Todos éramos de alguna forma familiares con el vaticinio del libro dominical, sabíamos que los jinetes vendrían, que los ángeles tocarían sus trompetas, pero nadie sabía hasta entonces que reclutarían a Scott Walker para que cantara una canción.
El resultado intenso, febril, pesadillesco, glorioso e intrépido como pocos antes y después que él, Tilt (Mercury), aparece discretamente como un golpe en medio de la noche en 1995. Y a pesar de que el mainstream está dominado por una supuesta cultura alternativa, hay quien inmediatamente lo clasifica como “inescuchable”. Pero lejos de desviar a sus escuchas posibles, el adjetivo separa a los niños de los hombres y no tarda en ser coronado por varios como el primer disco del siglo XXI, pues el horror que provoca es tan sólo la primera manifestación de lo nuevo, como bien diría Heiner Müller.
La complejidad de Tilt, una exquisitez de lento proceso de digestión, aparentemente aleja a Walker de su preciado silencio por los siguientes once años, pues se mantiene ocupado al lado de Leós Carax en el soundtrack de Pola X (1999), cura el festival Meltdown y elabora dos de sus mejores canciones con Ute Lemper para su Punishing Kiss en el 2000 y produce a Pulp en 2001 (We love Life). En 2004 se anuncia que tras cuarenta años para encontrar su verdadera casa, el sello 4AD lo ampara como uno de sus artistas. La excitación crecía en el ambiente por conocer qué provendría esta vez de la mente del profeta. Hasta que el ansiado día llegó.

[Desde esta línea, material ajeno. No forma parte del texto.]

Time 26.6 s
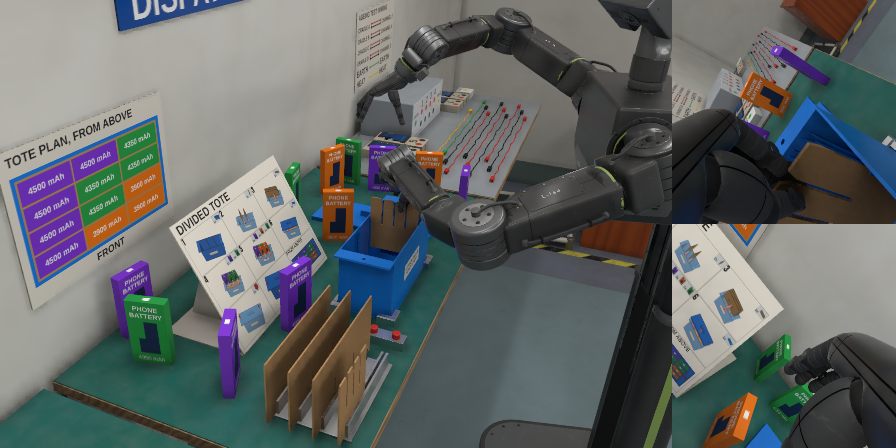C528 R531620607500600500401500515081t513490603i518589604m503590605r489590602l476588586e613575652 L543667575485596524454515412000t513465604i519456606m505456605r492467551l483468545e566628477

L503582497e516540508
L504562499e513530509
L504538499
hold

Todos éramos de alguna forma familiares con el vaticinio del libro dominical, sabíamos que los jinetes vendrían, que los ángeles tocarían sus trompetas, pero nadie sabía hasta entonces que reclutarían a Scott Walker para que cantara una canción.
The Drift (4AD, 2006) arriba como el más puro Apocalipsis, relatando catástrofes y tragedias que Brel nunca imaginaría, pues la vida sólo le dio para mirar un par de guerras. Armado en densos y calculados bloques de sonido, cual pieza de arte conceptual, que dirigen a los instrumentos, y a quien los porta, en contra total de su cometido armónico y convirtiéndolos en ocasiones en auténticas máquinas de tortura, sus diez piezas se establecen como óperas cuyos argumentos son sacados de las noticias, porque las pesadillas han pasado a formar parte de la realidad y Walker sólo se ha encargado de montarlas de una forma que resiste clasificación. Algunos dicen que todavía parecen canciones, pero otros dudan que lo sean. La voz sigue siendo el eje, el foco de atención, pero ya nada queda de esa “vida-pop” que la trajo a la superficie. Ahora envejecida, pero no por ello menos bella, es la voz desarropada de un hombre que, como un niño en la oscuridad, presa del miedo, canturrea una canción para crear sentido a partir del caos.1 Nunca recomendable para oír una primera vez de noche y con audífonos, The Drift se erige como una oscura esperanza porque “La música es profecía […] hace oír al mundo nuevo que, poco a poco, se volverá visible, se impondrá, regulará el orden de las cosas; ella no es solamente la imagen de las cosas sino la superación de lo cotidiano, y el anuncio de su porvenir”.2
Desde luego, no todo lo que sale por las bocinas a diario tiene esta cualidad, ni todos los trayectos de los hombres de música tocados algún día por la “vida-pop” desembocan en el peculiar caso de Walker. Su mito debería de contarse como el recorrido de un espécimen que nunca ha cesado de evolucionar. El mito de un verdadero artista que a contracorriente de todo modo de producción ha logrado inocular su visión en quien ha tenido la fortuna de escucharlo.
Sólo habrá que rezar para que tanto él como nosotros estemos vivos en los muy posibles once años que muestren el siguiente paso en su evolución.